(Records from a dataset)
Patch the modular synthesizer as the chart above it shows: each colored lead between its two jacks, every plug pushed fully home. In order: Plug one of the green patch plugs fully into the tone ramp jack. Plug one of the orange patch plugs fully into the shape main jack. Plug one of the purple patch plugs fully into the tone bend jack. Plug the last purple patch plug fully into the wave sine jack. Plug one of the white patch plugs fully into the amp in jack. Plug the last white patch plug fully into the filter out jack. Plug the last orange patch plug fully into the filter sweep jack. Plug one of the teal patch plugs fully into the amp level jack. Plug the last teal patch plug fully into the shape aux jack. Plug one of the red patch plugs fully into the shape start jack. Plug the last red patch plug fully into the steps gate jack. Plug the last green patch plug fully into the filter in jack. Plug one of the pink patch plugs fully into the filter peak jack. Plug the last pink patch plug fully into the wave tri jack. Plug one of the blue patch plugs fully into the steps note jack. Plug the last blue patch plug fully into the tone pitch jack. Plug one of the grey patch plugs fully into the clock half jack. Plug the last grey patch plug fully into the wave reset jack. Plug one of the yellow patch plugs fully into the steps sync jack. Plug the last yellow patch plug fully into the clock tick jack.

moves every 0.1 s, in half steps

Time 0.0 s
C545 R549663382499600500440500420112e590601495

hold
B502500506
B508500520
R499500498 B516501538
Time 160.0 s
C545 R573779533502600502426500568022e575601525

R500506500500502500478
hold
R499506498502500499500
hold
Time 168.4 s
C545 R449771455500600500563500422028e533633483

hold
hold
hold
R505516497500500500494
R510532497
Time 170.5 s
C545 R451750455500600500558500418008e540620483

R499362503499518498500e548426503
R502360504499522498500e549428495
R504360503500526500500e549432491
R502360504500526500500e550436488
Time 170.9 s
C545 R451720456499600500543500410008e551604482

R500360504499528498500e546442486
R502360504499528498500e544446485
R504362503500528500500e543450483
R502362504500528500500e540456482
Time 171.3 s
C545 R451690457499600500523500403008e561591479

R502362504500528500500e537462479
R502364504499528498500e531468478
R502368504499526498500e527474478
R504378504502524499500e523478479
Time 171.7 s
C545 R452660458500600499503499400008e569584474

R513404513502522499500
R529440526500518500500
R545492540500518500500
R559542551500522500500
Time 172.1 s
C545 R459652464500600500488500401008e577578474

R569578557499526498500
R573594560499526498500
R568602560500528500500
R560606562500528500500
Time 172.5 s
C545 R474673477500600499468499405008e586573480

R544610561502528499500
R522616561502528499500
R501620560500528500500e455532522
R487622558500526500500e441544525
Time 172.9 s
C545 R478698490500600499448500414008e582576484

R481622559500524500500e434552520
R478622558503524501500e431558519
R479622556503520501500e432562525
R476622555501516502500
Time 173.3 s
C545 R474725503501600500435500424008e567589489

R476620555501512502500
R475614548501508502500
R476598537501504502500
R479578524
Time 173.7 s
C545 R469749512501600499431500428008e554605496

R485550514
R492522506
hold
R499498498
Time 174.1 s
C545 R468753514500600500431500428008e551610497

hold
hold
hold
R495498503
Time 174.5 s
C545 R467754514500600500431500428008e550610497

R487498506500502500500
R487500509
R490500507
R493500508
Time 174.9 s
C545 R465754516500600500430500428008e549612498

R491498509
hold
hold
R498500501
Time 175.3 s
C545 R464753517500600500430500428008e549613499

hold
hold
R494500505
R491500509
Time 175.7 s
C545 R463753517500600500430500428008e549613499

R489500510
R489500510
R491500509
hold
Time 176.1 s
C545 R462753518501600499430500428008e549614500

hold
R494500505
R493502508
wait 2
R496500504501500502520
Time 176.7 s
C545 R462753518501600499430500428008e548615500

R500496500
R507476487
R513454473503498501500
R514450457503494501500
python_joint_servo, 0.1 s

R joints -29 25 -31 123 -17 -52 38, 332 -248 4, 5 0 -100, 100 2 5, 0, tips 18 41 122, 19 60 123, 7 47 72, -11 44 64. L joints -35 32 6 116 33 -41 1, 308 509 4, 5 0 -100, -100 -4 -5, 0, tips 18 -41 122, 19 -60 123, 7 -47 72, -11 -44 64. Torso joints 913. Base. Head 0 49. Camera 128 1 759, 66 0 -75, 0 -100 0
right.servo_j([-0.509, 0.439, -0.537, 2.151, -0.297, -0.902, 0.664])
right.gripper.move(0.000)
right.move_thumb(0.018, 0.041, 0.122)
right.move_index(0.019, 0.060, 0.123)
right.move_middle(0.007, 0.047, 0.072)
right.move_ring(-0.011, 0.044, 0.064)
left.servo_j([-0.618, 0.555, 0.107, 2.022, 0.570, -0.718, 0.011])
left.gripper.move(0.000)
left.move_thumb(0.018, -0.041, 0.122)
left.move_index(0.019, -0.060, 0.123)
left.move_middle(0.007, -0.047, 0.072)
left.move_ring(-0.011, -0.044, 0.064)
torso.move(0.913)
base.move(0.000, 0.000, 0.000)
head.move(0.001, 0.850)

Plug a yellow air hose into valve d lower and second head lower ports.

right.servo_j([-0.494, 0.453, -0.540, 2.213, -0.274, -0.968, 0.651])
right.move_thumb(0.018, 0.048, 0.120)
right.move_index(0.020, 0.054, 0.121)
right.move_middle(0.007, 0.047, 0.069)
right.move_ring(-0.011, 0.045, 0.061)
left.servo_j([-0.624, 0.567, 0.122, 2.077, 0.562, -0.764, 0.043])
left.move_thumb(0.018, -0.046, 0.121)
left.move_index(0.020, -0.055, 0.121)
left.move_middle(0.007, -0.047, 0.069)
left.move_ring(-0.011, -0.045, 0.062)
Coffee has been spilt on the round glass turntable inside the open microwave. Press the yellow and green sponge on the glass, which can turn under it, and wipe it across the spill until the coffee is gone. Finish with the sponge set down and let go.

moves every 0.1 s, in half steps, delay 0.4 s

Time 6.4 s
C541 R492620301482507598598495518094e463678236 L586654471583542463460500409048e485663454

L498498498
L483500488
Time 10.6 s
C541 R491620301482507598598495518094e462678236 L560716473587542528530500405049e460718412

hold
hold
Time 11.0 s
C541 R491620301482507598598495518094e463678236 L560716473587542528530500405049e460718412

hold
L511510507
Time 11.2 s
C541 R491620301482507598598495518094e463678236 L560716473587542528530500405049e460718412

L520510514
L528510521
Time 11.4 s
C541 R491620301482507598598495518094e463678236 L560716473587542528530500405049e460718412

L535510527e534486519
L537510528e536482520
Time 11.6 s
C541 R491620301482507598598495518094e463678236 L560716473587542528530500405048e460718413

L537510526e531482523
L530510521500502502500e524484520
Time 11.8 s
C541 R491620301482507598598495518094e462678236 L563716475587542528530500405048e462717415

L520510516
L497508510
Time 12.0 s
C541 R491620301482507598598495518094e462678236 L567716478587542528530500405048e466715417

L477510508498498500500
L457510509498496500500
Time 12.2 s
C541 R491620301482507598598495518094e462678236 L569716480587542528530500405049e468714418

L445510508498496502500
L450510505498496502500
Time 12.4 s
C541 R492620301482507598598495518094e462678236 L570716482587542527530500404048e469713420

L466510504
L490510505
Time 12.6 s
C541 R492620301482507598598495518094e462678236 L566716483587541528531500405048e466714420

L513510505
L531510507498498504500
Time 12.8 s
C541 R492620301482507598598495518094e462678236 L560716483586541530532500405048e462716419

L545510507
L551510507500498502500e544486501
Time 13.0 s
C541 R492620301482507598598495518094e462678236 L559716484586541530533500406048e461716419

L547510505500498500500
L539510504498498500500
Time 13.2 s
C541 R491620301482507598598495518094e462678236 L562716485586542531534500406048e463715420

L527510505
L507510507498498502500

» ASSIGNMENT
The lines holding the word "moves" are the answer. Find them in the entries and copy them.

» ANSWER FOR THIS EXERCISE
moves every 0.1 s, in half steps
moves every 0.1 s, in half steps, delay 0.4 s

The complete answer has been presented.